Feasibility and Problems in Transradial Coronary Angiography and Intervention.
10.4070/kcj.2000.30.9.1083
- Author:
Kyoo Rok HAN
- Publication Type:Original Article
- MeSH:
Angiography;
Angioplasty;
Coronary Angiography*;
Hemorrhage;
Humans;
Punctures;
Radial Artery;
Spasm;
Subclavian Artery
- From:Korean Circulation Journal
2000;30(9):1083-1091
- CountryRepublic of Korea
- Language:Korean
-
Abstract:
BACKGROUND AND OBJECTIVES: The transradial coronary angiography and intervention is on the increase with its satisfactory results. It gives advantages of reduced vascular complication and increased comfort of patients. We evaluated the feasibility and problems of transradial coronary angiography and intervention as a routine procedure. MATERIALS AND METHOD: Between February 1998 and December 1999 transradial approach was attempted in 750 patients with normal Allen test. Radial angiography was performed to assess the radial artery spasm and tortuosity. Arterial sheath was removed immediately after the procedure and vascular complications were evaluated before discharge. RESULTS: Radial artery puncture was successful in 738(98%) patients. Transradial coronary angiography was successful in 719(96%) patients. We failed in coronary angiography in 19 patients and the main reasons were tortuous subclavian artery in 11 patients and radial artery spasm in 5 patients. Transradial coronary angioplasty was performed successfully in 185(95%) of 194 patients.

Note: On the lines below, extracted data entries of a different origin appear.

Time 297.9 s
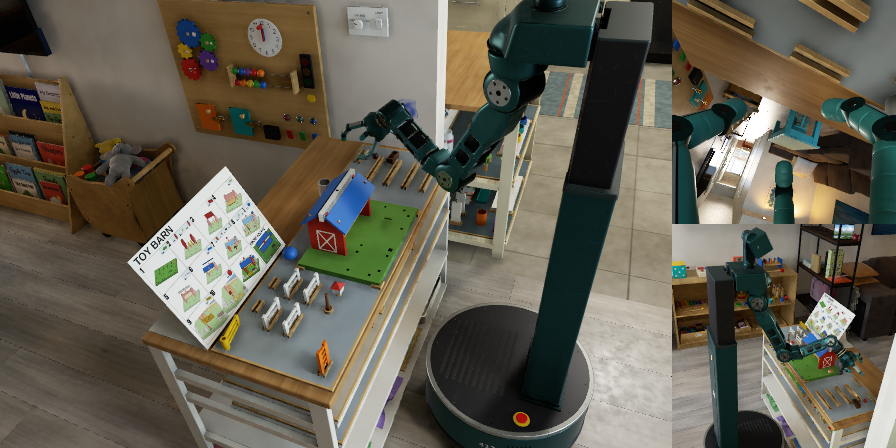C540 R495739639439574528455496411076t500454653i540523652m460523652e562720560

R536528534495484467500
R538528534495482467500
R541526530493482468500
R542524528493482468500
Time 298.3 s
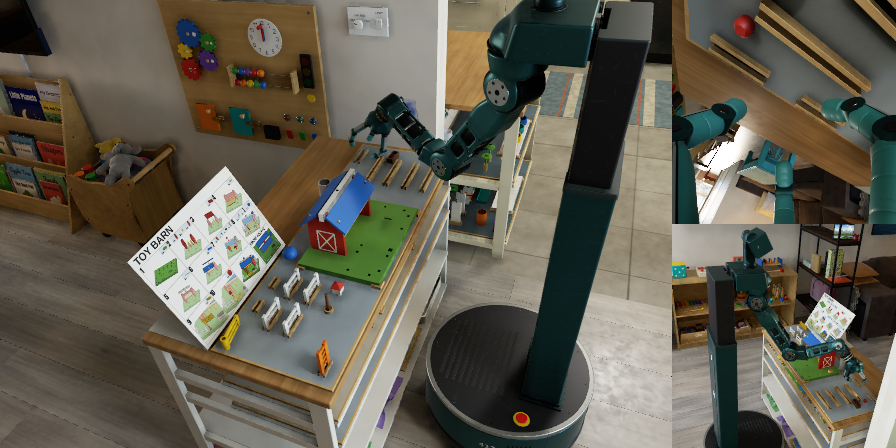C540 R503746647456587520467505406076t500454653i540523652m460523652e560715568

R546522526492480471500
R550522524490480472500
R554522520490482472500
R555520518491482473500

In 9 patients intervention was switched to transfemoral approach because of tortuous subclavian artery. Complications were severe radial artery spasm in 13(1.8%), minor subcutaneous hemorrhage in 7(0.9%), non-ischemic radial artery occlusion in 4(0.5%) and radial artery perforation in 1(0.1%). But, there were no major complications requiring vascular surgery or transfusion. CONCLUSION: Transradial coronary angiography and intervention might be useful and safe as a routine procedure. The major limitations in transradial approach were radial artery spasm and toruosity of brachial or subclavian artery.